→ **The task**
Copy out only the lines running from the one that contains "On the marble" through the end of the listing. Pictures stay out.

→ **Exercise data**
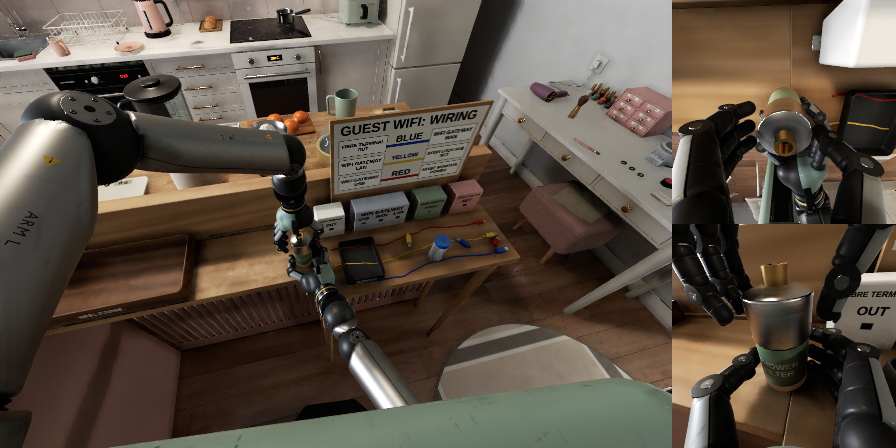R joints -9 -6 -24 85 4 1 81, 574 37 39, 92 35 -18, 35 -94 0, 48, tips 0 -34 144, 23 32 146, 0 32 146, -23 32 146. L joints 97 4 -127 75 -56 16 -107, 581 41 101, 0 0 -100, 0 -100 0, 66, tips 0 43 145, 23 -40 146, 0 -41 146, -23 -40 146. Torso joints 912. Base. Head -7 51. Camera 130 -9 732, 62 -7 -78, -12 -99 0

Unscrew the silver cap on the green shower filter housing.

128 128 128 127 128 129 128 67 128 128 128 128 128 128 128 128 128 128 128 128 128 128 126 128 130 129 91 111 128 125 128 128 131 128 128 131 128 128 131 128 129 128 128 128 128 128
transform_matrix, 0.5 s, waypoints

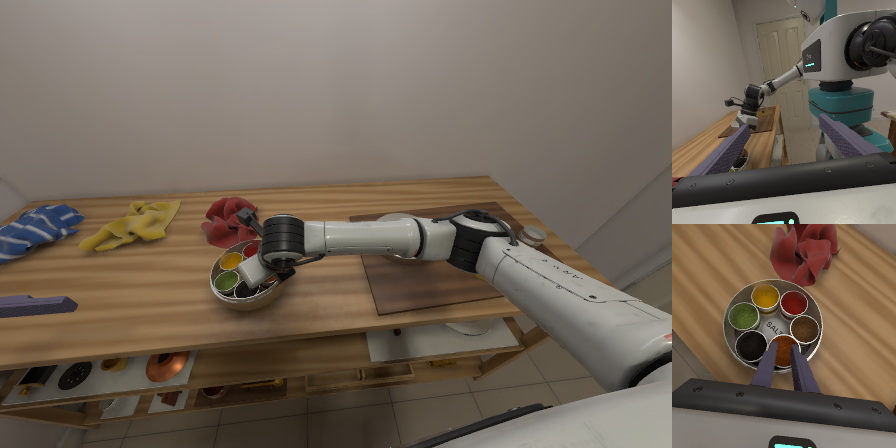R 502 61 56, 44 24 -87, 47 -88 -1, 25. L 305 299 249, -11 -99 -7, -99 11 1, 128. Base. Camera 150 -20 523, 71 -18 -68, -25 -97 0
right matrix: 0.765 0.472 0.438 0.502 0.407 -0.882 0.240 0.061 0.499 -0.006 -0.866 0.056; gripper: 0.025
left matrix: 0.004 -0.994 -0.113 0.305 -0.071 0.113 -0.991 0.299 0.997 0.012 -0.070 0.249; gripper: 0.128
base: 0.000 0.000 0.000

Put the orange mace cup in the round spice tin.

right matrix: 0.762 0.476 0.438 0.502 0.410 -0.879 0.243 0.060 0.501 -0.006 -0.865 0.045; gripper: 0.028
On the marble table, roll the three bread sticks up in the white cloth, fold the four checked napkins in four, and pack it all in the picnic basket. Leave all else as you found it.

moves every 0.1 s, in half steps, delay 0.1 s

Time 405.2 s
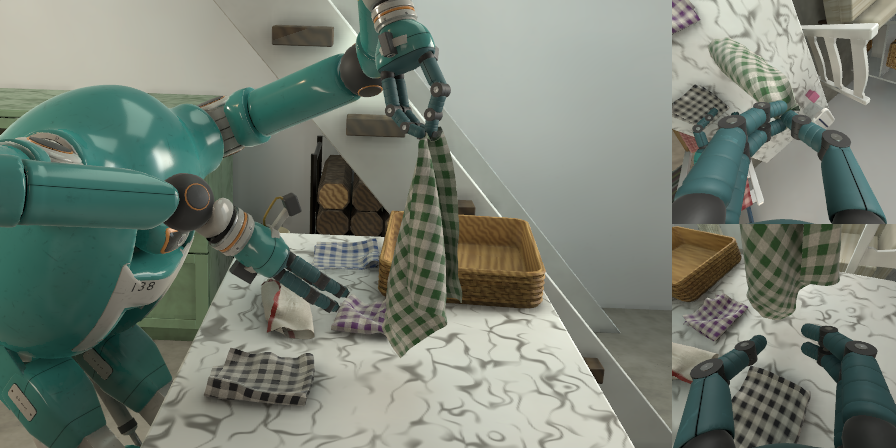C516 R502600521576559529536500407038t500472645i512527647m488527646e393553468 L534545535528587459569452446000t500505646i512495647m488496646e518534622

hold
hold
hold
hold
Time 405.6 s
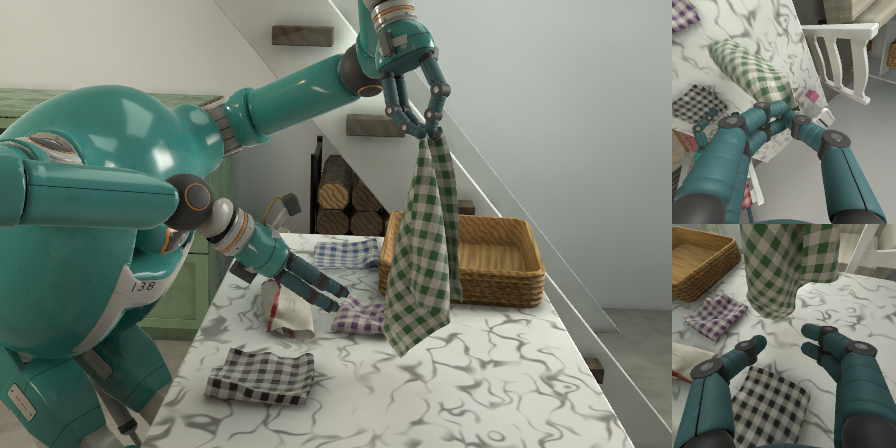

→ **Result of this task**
On the marble table, roll the three bread sticks up in the white cloth, fold the four checked napkins in four, and pack it all in the picnic basket. Leave all else as you found it.

moves every 0.1 s, in half steps, delay 0.1 s

Time 405.2 s
C516 R502600521576559529536500407038t500472645i512527647m488527646e393553468 L534545535528587459569452446000t500505646i512495647m488496646e518534622

hold
hold
hold
hold
Time 405.6 s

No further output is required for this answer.